For solid scientific reasons, FDA is giving the Taketa diabetes drug candidates program the slow-roll, per Reuters' Matthew Goldstein, a few minutes ago:
. . . .[Taketa's] Alogliptin, which belongs to a new class of diabetes drugs called DDP-4 inhibitors, has been positioned by Takeda as a successor to Actos, which will lose U.S. patent protection in 2011.
"The approval process for alogliptin by itself is separate from that of the fixed-dose combination," said Takeda spokeswoman Hisako Nagata.
"But it is difficult to think that the combination drug would receive approval prior to alogliptin by itself," she said.
There is currently only one DPP-4 diabetes drug on the U.S. market, Merck & Co's Januvia. . . .
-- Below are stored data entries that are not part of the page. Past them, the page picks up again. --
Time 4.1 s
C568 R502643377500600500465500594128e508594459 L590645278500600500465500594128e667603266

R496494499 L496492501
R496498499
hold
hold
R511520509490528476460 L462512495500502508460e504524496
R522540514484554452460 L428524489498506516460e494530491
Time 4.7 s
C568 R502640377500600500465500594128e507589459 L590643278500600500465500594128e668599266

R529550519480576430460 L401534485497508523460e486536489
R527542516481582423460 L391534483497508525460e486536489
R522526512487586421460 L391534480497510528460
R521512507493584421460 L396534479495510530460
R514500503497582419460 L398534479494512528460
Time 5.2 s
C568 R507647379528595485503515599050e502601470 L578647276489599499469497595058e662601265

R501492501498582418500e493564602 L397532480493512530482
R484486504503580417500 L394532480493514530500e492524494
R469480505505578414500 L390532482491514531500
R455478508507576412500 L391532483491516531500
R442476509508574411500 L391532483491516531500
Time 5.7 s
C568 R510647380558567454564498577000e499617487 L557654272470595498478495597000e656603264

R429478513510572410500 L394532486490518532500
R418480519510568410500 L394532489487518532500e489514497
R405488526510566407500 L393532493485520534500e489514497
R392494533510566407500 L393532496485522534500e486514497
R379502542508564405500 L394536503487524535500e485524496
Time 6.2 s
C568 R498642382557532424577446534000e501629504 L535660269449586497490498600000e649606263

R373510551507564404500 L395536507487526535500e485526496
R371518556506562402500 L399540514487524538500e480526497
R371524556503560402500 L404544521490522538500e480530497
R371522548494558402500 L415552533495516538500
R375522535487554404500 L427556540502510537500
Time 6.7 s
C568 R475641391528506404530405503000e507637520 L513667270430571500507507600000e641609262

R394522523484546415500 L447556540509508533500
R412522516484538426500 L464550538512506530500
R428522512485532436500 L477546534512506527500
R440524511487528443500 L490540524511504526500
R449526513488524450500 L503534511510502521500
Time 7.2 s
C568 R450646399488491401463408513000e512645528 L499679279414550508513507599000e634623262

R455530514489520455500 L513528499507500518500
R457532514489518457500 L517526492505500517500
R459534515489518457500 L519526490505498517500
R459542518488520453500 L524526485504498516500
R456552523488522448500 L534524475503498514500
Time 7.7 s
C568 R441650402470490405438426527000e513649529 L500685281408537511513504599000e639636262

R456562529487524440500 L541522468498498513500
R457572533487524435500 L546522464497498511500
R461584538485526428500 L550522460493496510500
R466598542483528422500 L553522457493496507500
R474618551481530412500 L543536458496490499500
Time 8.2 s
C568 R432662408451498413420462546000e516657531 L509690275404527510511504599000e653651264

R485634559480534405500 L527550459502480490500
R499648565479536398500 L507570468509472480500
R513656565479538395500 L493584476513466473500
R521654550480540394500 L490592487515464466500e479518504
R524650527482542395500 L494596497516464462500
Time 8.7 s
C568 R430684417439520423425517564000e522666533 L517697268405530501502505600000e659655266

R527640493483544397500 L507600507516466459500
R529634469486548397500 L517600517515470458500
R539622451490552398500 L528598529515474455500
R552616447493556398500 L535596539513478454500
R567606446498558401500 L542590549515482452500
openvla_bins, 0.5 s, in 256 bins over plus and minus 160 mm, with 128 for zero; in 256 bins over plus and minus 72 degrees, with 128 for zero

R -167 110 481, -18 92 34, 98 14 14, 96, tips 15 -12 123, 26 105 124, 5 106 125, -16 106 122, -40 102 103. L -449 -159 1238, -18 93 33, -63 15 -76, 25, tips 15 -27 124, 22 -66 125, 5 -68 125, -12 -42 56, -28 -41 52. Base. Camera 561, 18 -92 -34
This development is likely behind the over 3 percent increase in Merck's shares on the NYSE, this morning -- while Schering-Plough, via the coming exchange ratio, is rising about half that much, on the NYSE, this morning.
2 comments:
Additional amplification:
If Q1 and Q2 2009 are decent predictors -- Januvia will generate over $2.4 billion in sales, for Merck, worldwide, during the full year 2009.
Knowing now that this $2.4 billion (and growing) revenue stream will effectively remain a monopoly, beyond 2011, is enough to move the needle, at Merck.
Namaste
This is great. I just found your blog! That someone tackles these Schering guys is really great.